Segundo o antigo Chefe de Estado, será precisamente este capital humano que estará no centro da intervenção da Fundação ao longo da próxima década, procurando reforçar a paz, estimular o desenvolvimento e consolidar uma cultura de participação e inclusão.

A construção da paz constitui, aliás, um dos principais eixos estratégicos do documento. A Fundação manifesta preocupação com o crescimento da violência em diferentes dimensões da sociedade, com especial incidência sobre mulheres e raparigas, considerando que este fenómeno representa uma ameaça ao desenvolvimento e à democracia.

No seu discurso, Joaquim Chissano defendeu que a violência baseada no género deve deixar de ser encarada como um problema exclusivamente das vítimas, apelando a uma mobilização colectiva para a sua erradicação.

“Chega! Precisamos de sair do lugar do problema e ir para o lugar da solução”, afirmou, acrescentando que “a paz é o maior investimento para o desenvolvimento e o bem-estar de todas as cidadãs e de todos os cidadãos”.

O antigo Presidente fez igualmente questão de sublinhar que a instituição deve ser entendida como um património colectivo e não como um projecto pessoal.

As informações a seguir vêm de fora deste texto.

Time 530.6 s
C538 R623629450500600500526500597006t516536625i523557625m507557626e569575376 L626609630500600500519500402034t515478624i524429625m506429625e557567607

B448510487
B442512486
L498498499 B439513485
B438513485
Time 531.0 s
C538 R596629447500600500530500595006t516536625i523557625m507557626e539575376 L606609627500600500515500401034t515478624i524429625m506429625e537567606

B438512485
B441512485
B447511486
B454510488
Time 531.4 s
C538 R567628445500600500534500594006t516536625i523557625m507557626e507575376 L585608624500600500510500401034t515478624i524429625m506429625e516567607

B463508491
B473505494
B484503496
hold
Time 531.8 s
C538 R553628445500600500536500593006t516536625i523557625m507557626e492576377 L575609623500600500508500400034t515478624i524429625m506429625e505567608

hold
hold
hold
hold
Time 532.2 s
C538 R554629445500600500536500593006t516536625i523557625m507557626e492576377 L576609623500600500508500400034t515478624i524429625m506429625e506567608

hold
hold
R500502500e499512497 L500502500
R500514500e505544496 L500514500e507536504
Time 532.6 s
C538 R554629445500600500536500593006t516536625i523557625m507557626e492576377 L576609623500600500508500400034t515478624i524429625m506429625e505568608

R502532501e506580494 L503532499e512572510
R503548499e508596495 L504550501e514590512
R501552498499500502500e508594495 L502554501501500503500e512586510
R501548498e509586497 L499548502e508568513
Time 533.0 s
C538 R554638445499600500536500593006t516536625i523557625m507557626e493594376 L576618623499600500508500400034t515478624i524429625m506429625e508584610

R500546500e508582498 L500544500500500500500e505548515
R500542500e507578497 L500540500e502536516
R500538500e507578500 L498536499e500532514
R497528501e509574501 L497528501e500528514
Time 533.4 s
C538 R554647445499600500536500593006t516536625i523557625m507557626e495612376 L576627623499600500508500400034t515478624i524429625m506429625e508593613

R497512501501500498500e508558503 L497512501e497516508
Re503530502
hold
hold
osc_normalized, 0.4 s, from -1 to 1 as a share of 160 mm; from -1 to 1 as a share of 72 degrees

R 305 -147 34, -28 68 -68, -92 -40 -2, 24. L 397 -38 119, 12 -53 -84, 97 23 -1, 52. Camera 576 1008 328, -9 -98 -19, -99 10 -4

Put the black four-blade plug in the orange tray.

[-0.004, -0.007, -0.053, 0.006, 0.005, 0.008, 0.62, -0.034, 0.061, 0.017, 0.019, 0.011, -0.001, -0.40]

“A Fundação Joaquim Chissano não é de Joaquim Chissano. É uma Fundação com o nome dele. A Fundação é vossa”, declarou perante os convidados, apelando para que todos assumam a organização como um espaço de participação e construção colectiva.

Estas posições foram apresentadas esta quinta-feira, em Maputo, durante a cerimónia de lançamento do Plano Estratégico 2026-2035 da Fundação Joaquim Chissano, realizada sob o lema “Congregar sinergias para um mundo de paz”, que reuniu representantes do Governo, corpo diplomático, sector privado, academia, organizações da sociedade civil e parceiros de cooperação.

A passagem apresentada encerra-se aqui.